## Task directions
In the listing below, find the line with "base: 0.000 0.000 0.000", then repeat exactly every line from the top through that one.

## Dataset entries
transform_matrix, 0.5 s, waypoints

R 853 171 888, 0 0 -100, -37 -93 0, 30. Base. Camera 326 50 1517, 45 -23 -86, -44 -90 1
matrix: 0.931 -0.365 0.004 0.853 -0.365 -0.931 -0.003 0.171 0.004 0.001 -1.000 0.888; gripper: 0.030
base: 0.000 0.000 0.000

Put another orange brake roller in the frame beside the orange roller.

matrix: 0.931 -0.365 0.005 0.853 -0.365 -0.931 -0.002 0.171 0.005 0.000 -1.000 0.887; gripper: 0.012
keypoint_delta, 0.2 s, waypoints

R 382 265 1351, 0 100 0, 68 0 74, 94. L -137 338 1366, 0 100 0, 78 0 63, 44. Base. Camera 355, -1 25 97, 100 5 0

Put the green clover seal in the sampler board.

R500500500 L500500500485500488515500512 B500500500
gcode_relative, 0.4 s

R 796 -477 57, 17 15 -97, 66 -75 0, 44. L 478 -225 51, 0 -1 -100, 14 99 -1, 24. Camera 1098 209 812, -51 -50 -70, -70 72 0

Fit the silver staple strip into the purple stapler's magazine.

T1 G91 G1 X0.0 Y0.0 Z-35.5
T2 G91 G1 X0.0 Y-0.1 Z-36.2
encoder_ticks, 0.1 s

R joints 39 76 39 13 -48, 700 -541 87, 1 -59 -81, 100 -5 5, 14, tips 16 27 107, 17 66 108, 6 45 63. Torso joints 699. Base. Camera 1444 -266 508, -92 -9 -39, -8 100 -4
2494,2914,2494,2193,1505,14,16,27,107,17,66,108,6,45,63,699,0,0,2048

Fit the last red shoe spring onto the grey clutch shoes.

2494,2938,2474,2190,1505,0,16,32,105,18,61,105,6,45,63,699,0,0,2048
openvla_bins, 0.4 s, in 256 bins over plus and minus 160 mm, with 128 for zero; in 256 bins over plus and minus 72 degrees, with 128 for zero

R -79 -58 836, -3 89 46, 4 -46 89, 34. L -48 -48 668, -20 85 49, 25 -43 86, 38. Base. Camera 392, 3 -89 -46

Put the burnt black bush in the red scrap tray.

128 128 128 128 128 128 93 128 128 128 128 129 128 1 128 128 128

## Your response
transform_matrix, 0.5 s, waypoints

R 853 171 888, 0 0 -100, -37 -93 0, 30. Base. Camera 326 50 1517, 45 -23 -86, -44 -90 1
matrix: 0.931 -0.365 0.004 0.853 -0.365 -0.931 -0.003 0.171 0.004 0.001 -1.000 0.888; gripper: 0.030
base: 0.000 0.000 0.000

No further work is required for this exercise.